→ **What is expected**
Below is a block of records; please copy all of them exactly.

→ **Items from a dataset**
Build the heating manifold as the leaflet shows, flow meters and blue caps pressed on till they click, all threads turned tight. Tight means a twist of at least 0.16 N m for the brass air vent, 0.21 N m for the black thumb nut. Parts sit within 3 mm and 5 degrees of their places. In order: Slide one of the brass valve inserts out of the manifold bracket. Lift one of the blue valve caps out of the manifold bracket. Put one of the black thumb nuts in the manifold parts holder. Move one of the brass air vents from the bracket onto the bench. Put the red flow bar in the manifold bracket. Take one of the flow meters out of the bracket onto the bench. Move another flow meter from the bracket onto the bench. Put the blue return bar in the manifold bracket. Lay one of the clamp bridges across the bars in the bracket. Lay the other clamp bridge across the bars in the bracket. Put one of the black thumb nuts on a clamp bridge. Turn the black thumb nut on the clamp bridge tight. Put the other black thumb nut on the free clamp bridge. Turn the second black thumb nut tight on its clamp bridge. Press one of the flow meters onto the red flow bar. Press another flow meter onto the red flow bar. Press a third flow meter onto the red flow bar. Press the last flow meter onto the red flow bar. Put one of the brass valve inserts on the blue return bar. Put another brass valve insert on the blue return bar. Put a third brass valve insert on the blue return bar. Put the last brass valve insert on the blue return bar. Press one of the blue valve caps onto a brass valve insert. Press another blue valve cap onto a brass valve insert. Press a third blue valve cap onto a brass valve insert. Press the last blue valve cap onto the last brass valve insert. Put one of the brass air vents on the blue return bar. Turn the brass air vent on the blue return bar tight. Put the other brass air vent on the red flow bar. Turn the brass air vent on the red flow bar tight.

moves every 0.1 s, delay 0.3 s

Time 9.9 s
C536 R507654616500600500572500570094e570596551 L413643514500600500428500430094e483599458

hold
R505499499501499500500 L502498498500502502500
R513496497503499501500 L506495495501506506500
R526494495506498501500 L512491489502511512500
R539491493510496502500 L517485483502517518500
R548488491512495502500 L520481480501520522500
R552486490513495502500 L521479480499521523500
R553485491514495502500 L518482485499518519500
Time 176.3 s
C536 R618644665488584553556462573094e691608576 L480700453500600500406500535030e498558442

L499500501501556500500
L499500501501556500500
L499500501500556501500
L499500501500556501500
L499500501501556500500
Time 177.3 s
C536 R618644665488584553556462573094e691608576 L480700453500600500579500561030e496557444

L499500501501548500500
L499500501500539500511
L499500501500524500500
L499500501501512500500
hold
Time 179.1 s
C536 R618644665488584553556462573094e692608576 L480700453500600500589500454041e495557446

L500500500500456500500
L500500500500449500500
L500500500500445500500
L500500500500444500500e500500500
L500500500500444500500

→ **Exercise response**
Build the heating manifold as the leaflet shows, flow meters and blue caps pressed on till they click, all threads turned tight. Tight means a twist of at least 0.16 N m for the brass air vent, 0.21 N m for the black thumb nut. Parts sit within 3 mm and 5 degrees of their places. In order: Slide one of the brass valve inserts out of the manifold bracket. Lift one of the blue valve caps out of the manifold bracket. Put one of the black thumb nuts in the manifold parts holder. Move one of the brass air vents from the bracket onto the bench. Put the red flow bar in the manifold bracket. Take one of the flow meters out of the bracket onto the bench. Move another flow meter from the bracket onto the bench. Put the blue return bar in the manifold bracket. Lay one of the clamp bridges across the bars in the bracket. Lay the other clamp bridge across the bars in the bracket. Put one of the black thumb nuts on a clamp bridge. Turn the black thumb nut on the clamp bridge tight. Put the other black thumb nut on the free clamp bridge. Turn the second black thumb nut tight on its clamp bridge. Press one of the flow meters onto the red flow bar. Press another flow meter onto the red flow bar. Press a third flow meter onto the red flow bar. Press the last flow meter onto the red flow bar. Put one of the brass valve inserts on the blue return bar. Put another brass valve insert on the blue return bar. Put a third brass valve insert on the blue return bar. Put the last brass valve insert on the blue return bar. Press one of the blue valve caps onto a brass valve insert. Press another blue valve cap onto a brass valve insert. Press a third blue valve cap onto a brass valve insert. Press the last blue valve cap onto the last brass valve insert. Put one of the brass air vents on the blue return bar. Turn the brass air vent on the blue return bar tight. Put the other brass air vent on the red flow bar. Turn the brass air vent on the red flow bar tight.

moves every 0.1 s, delay 0.3 s

Time 9.9 s
C536 R507654616500600500572500570094e570596551 L413643514500600500428500430094e483599458

hold
R505499499501499500500 L502498498500502502500
R513496497503499501500 L506495495501506506500
R526494495506498501500 L512491489502511512500
R539491493510496502500 L517485483502517518500
R548488491512495502500 L520481480501520522500
R552486490513495502500 L521479480499521523500
R553485491514495502500 L518482485499518519500
Time 176.3 s
C536 R618644665488584553556462573094e691608576 L480700453500600500406500535030e498558442

L499500501501556500500
L499500501501556500500
L499500501500556501500
L499500501500556501500
L499500501501556500500
Time 177.3 s
C536 R618644665488584553556462573094e691608576 L480700453500600500579500561030e496557444

L499500501501548500500
L499500501500539500511
L499500501500524500500
L499500501501512500500
hold
Time 179.1 s
C536 R618644665488584553556462573094e692608576 L480700453500600500589500454041e495557446

L500500500500456500500
L500500500500449500500
L500500500500445500500
L500500500500444500500e500500500
L500500500500444500500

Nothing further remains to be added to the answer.